In summer, the top floors of the building were inhumanely hot and oppressive, and since the mill had to shut down when water levels were low, sometimes the workers got an unexpected vacation – without pay, of course. Before child labor laws were passed in the early 1900s, it was not unusual to find children working in the mill. After that date, children had to be 14 years old to seek employment. The 1903 school census indicates that 7 children received a work certificate and left school to work beside the adults at the mill. Men did the heavy work of moving bales of raw cotton and finished fabrics. They also worked in the dangerous bleachery with its toxic chemical stew and fixed the large equipment. Women and children tended the looms and spinning machinery. Margaret Kucharski remembered, “In the twenties, there was no water inside the factory at all. You had to go outside to the spring, and drink out of a big metal pail, with a dipper.”

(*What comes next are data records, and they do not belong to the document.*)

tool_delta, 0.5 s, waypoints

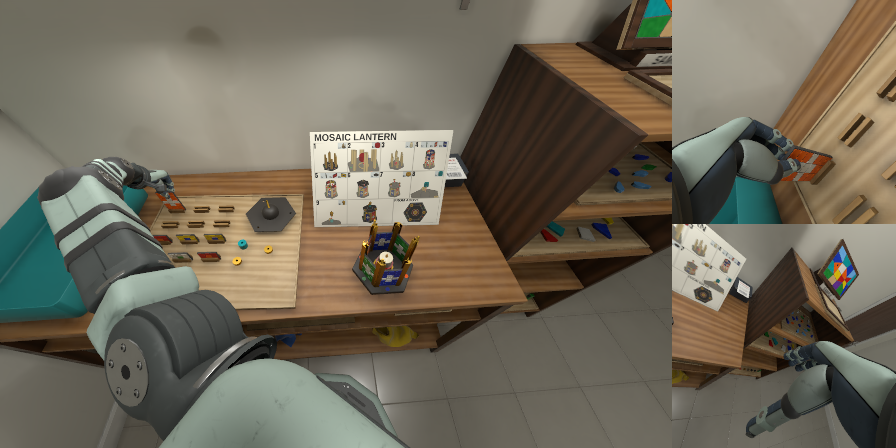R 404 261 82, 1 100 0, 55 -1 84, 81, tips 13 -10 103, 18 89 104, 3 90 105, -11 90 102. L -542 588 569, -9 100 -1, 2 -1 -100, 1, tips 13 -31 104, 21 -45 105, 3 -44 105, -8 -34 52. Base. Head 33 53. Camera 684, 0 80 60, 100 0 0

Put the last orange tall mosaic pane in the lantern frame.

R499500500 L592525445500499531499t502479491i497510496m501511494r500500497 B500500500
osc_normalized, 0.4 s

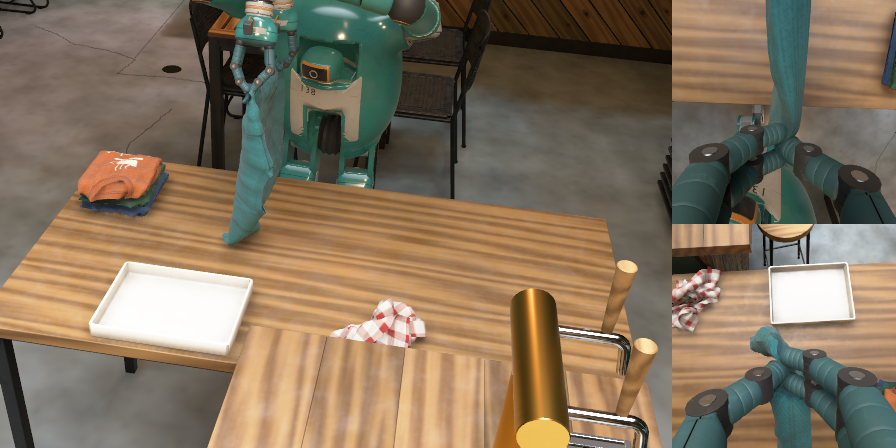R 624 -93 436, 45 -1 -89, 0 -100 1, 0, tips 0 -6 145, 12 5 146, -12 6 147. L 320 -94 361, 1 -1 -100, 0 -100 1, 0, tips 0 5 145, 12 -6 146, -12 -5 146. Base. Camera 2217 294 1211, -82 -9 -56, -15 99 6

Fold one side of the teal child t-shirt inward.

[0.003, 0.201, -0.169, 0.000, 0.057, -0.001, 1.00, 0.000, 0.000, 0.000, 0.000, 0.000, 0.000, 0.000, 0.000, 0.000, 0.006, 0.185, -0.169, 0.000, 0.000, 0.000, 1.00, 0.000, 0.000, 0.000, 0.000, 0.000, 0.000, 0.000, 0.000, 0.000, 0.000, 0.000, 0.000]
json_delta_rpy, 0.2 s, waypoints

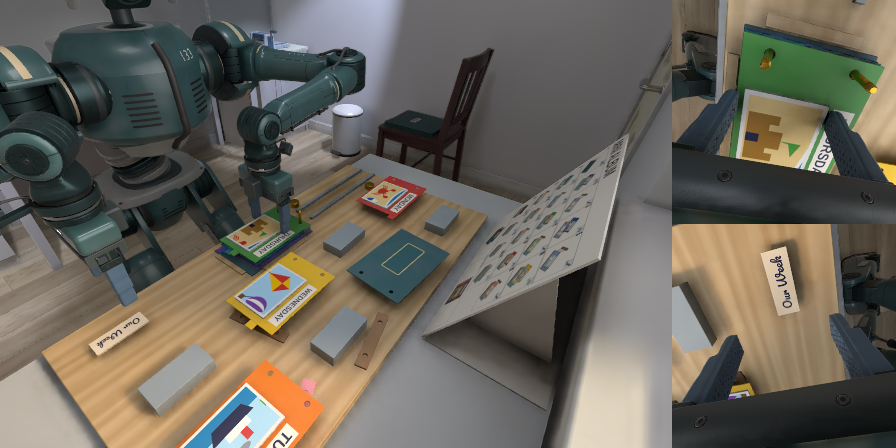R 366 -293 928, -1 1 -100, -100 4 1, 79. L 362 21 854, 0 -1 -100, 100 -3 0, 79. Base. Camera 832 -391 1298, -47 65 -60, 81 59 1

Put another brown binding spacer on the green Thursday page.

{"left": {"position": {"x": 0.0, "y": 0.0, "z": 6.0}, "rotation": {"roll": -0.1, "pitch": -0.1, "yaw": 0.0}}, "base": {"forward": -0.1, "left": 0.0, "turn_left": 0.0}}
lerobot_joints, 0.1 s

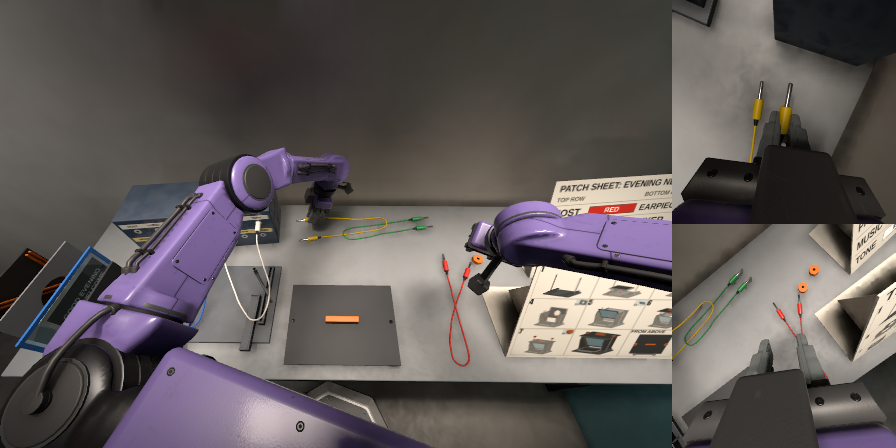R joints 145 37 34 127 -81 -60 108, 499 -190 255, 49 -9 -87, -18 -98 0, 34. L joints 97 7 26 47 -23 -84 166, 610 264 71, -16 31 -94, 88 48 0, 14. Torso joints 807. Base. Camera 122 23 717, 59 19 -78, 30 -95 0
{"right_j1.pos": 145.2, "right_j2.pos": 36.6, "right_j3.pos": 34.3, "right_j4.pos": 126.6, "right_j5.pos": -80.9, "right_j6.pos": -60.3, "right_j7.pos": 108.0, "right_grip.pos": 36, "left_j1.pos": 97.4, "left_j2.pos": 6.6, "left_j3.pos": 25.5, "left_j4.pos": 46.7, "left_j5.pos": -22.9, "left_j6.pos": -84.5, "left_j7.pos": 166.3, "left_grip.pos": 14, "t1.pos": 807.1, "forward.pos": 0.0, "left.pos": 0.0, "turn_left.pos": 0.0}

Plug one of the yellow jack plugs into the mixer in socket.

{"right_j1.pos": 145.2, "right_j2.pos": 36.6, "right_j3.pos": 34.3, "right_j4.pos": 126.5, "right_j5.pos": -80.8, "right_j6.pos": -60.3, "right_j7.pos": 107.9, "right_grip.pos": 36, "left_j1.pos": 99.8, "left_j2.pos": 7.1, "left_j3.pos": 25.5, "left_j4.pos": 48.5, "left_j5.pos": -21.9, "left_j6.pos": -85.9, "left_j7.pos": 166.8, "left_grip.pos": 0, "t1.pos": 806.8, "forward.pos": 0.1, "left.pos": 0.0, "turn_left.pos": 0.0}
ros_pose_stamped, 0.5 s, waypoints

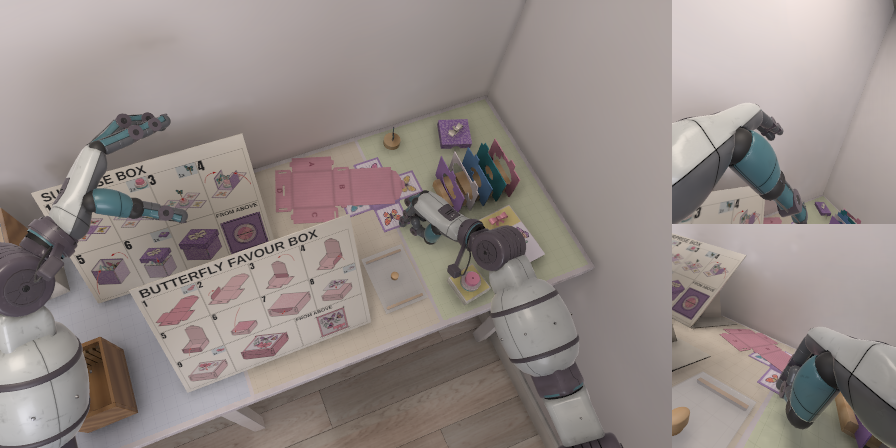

If you’ve been lucky enough to catch a viewing of the “March of Time” episode, “New England’s Eight Million Yankees,” you’ll see footage of the interior of the Exeter Manufacturing Company in 1941. The mill was busy during the war with plenty of work for anyone who wanted it. Oddly, the film is careful to avoid showing women at work, but women made up a sizeable portion of the workforce even before the war. Kucharski recalls, “Lots of women worked during the twenties, in the weaving and spinning rooms. Twelve hours a day. No breaks, you worked right through, you had to eat lunch on the floor, couldn’t go anywhere. There were no coffee breaks.”

The long work hours were reduced to eight hours during the depression when labor standards changed with the New Deal. The mill remained open throughout the 30s, and World War II brought with it round the clock production, increasing the workforce. The company employed between 200 and 300 people before the war, and the numbers swelled to over four hundred during the conflict.

The Kent family ran the mill from 1895 until 1966, when it was sold to Deering-Milliken. Hervey Kent, Jr is still remembered in Exeter for his opposition to unions – there never was a union at the Exeter Manufacturing Company. During the 1930s and 40s, it seemed like Hervey Kent ran the entire town with a controlling interest in the Exeter Banking Company. His brother, Richard, ran the Exeter Handkerchief Company on Lincoln Street. 

The Milliken purchase in 1966 changed both the work and the conditions at the mill. Air-conditioning was installed, wages raised and cafeteria facilities installed. The mill no longer produced cotton fabrics – it instead churned out synthetics for industrial and automotive use. Improved automation reduced the number of people working there. The mill changed hands again in 1981 when Nike Shoe Company moved in to produce simulated suede for sneakers. This business move out two years later and the mill was repurposed into apartments, preserving the buildings that were so integral to the town economy for over 150 years.

Photo: Exeter Manufacturing Company employees around 1900. The mill, primarily run by the Kent family, produced cotton textiles for over 150 years.

Note: In Barbara's original article, she noted that Hervey Kent had controlling interest in both the Exeter Banking Company and the Exeter News-Letter. Harry Thayer corrected us by saying, "Yes, he owned the bank but did not have anywhere near a 'controlling interest' in the News-Letter. My father had controlling interest, owning 51% of the stock. Hervey Kent owned 10%. Other stock owners were Walter Pennell, George Scammon, William Saltonstall and Dean Thorp, Sr."